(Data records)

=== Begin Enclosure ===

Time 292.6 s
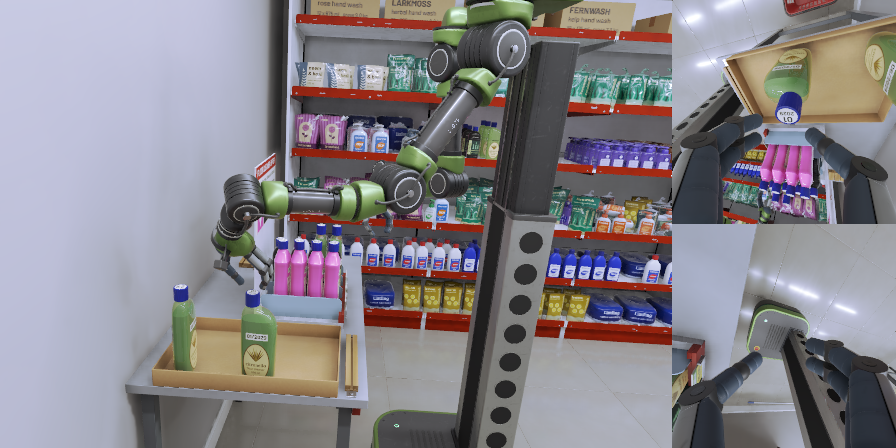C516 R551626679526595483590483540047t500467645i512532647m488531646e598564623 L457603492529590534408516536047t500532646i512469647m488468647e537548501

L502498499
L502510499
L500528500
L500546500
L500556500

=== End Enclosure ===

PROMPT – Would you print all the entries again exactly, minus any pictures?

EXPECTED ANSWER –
Time 292.6 s
C516 R551626679526595483590483540047t500467645i512532647m488531646e598564623 L457603492529590534408516536047t500532646i512469647m488468647e537548501

L502498499
L502510499
L500528500
L500546500
L500556500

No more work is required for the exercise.